UGround: A Universal GUI Visual Grounding Model Developed with Large-Scale Web-based Synthetic Data

in #ai7 days ago

The fundamental problem with existing GUI agents lies in their reliance on text-based representations such as HTML or accessibility trees, which often introduce noise and unnecessary complexity. While effective, these approaches are limited by their dependency on the completeness and accuracy of textual data. For instance, accessibility trees may lack essential elements or annotations, and HTML code may contain irrelevant or redundant information. As a result, these agents need help with latency and computational overhead when navigating through different types of GUIs across platforms like mobile applications, desktop software, and web interfaces.

Some multimodal large language models (MLLMs) have been proposed that combine visual and text-based representations to interpret and interact with GUIs. Despite recent improvements, these models still require significant text-based information, which constrains their generalization ability and hinders performance. Several existing models, such as SeeClick and CogAgent, have shown moderate success. Still, they need to be more robust for practical applications in diverse environments due to their dependence on predefined text-based inputs.

Image

Researchers from Ohio State University and Orby AI introduced a new model called UGround, which eliminates the need for text-based inputs entirely. UGround uses a visual-only grounding approach that operates directly on the visual renderings of the GUI. By solely using visual perception, this model can more accurately replicate human interaction with GUIs, enabling agents to perform pixel-level operations directly on the GUI without relying on any text-based data such as HTML. This advancement significantly enhances the efficiency and robustness of the GUI agents, making them more adaptable and capable of being used in real-world applications.
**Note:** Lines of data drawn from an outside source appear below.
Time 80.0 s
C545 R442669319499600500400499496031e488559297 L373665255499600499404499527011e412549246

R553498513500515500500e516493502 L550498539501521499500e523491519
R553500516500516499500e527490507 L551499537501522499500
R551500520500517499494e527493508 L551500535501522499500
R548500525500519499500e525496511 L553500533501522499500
The research team developed UGround by leveraging a simple yet effective methodology, combining web-based synthetic data and slightly adapting the LLaVA architecture. They constructed the largest GUI visual grounding dataset, comprising 10 million GUI elements over 1.3 million screenshots, spanning different GUI layouts and types. The researchers incorporated a data synthesis strategy that allows the model to learn from varied visual representations, making UGround applicable to different platforms, including web, desktop, and mobile environments. This vast dataset helps the model accurately map diverse referring expressions of GUI elements to their coordinates on the screen, facilitating precise visual grounding in real-world applications.

Empirical results showed that UGround significantly outperforms existing models in various benchmark tests. It achieved up to 20% higher accuracy in visual grounding tasks across six benchmarks, covering three categories: grounding, offline agent evaluation, and online agent evaluation. For example, on the ScreenSpot benchmark, which assesses GUI visual grounding across different platforms, UGround achieved an accuracy of 82.8% in mobile environments, 63.6% in desktop environments, and 80.4% in web environments. These results indicate that UGround’s visual-only perception capability allows it to perform comparably or better than models using both visual and text-based inputs.

In addition, GUI agents equipped with UGround demonstrated superior performance compared to state-of-the-art agents that rely on multimodal inputs. For instance, in the agent setting of ScreenSpot, UGround achieved an average performance increase of 29% over the previous models. The model also showed impressive results in AndroidControl and OmniACT benchmarks, which test the agent’s ability to handle mobile and desktop environments, respectively. In AndroidControl, UGround achieved a step accuracy of 52.8% in high-level tasks, surpassing previous models by a considerable margin. Similarly, on the OmniACT benchmark, UGround attained an action score of 32.8, highlighting its efficiency and robustness in diverse GUI tasks.

In conclusion, UGround addresses the primary limitations of existing GUI agents by adopting a human-like visual perception and grounding methodology. Its ability to generalize across multiple platforms and perform pixel-level operations without needing text-based inputs marks a significant advancement in human-computer interaction. This model improves the efficiency and accuracy of GUI agents and sets the foundation for future developments in autonomous GUI navigation and interaction.